Chłop tak czy siak przyciąga widownie swoim rozdartą gębą, to samo Natan. Zarobił fortunę w kilka godzin.
Potem kilka wywiadów o kontuzji, skurczach, przeziębieniu i cyk na balety do następnej "konfki"
Bo te fajtery zrobiły progres w okolicach Fame 5 do 10. Bo raz, że nie byli jeszcze celebrytami a dwa włodarze im jasno powiedzieli, że mają się prezentować jako tako w ringu albo out.
Dziś Ferrari, tańcula, bratan czy reszta jadą na marce, na jakiej do dawna jedzie Najman.
Inaczej sprawa się ma w ksw. Jeśli dostaniesz #!$%@? raz, drugi, trzeci to ci dziękujemy.
Moim zdaniem to samo powinno prowadzić Fame i Clout.
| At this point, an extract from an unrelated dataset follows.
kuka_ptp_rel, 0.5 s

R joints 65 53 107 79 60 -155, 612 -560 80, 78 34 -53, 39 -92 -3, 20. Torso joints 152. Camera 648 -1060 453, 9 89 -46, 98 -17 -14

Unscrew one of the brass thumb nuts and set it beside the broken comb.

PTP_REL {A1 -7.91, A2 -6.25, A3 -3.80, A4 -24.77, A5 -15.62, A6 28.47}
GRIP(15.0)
Jakiś okres karencji dla zakłamany pozerów.
Albo chociażby jakiś ranking, mniejsze wypłaty dla przegranego. Tudzież pula za walkę o zwycięzca bierze 75%
Na dzień dzisiejszy, dla mnie to jest na równi z wrestlingiem, show, pokaz, a duch walki i. prawdziwych konfliktów, gdzieś się ulotnił.